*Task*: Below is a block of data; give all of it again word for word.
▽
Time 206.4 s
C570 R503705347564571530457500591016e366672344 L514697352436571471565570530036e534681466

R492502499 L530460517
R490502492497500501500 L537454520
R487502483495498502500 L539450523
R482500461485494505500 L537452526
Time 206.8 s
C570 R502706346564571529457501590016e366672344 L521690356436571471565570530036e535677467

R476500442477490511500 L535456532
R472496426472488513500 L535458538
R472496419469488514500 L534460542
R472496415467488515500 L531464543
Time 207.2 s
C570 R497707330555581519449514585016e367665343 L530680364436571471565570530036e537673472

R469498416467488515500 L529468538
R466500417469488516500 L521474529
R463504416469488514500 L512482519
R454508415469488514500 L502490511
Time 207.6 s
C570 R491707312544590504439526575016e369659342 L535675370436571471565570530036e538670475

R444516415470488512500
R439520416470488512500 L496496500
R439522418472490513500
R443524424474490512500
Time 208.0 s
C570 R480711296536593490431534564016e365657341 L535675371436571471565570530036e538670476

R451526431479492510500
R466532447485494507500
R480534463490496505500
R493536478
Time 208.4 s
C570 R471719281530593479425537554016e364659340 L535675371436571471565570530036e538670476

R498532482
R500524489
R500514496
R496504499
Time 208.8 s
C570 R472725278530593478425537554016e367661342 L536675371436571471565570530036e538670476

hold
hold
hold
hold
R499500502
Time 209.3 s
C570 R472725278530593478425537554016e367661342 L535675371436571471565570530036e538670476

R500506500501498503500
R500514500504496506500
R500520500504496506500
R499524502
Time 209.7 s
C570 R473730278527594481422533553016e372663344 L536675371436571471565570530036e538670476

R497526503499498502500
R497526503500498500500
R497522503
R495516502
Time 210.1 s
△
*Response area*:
Time 206.4 s
C570 R503705347564571530457500591016e366672344 L514697352436571471565570530036e534681466

R492502499 L530460517
R490502492497500501500 L537454520
R487502483495498502500 L539450523
R482500461485494505500 L537452526
Time 206.8 s
C570 R502706346564571529457501590016e366672344 L521690356436571471565570530036e535677467

R476500442477490511500 L535456532
R472496426472488513500 L535458538
R472496419469488514500 L534460542
R472496415467488515500 L531464543
Time 207.2 s
C570 R497707330555581519449514585016e367665343 L530680364436571471565570530036e537673472

R469498416467488515500 L529468538
R466500417469488516500 L521474529
R463504416469488514500 L512482519
R454508415469488514500 L502490511
Time 207.6 s
C570 R491707312544590504439526575016e369659342 L535675370436571471565570530036e538670475

R444516415470488512500
R439520416470488512500 L496496500
R439522418472490513500
R443524424474490512500
Time 208.0 s
C570 R480711296536593490431534564016e365657341 L535675371436571471565570530036e538670476

R451526431479492510500
R466532447485494507500
R480534463490496505500
R493536478
Time 208.4 s
C570 R471719281530593479425537554016e364659340 L535675371436571471565570530036e538670476

R498532482
R500524489
R500514496
R496504499
Time 208.8 s
C570 R472725278530593478425537554016e367661342 L536675371436571471565570530036e538670476

hold
hold
hold
hold
R499500502
Time 209.3 s
C570 R472725278530593478425537554016e367661342 L535675371436571471565570530036e538670476

R500506500501498503500
R500514500504496506500
R500520500504496506500
R499524502
Time 209.7 s
C570 R473730278527594481422533553016e372663344 L536675371436571471565570530036e538670476

R497526503499498502500
R497526503500498500500
R497522503
R495516502
Time 210.1 s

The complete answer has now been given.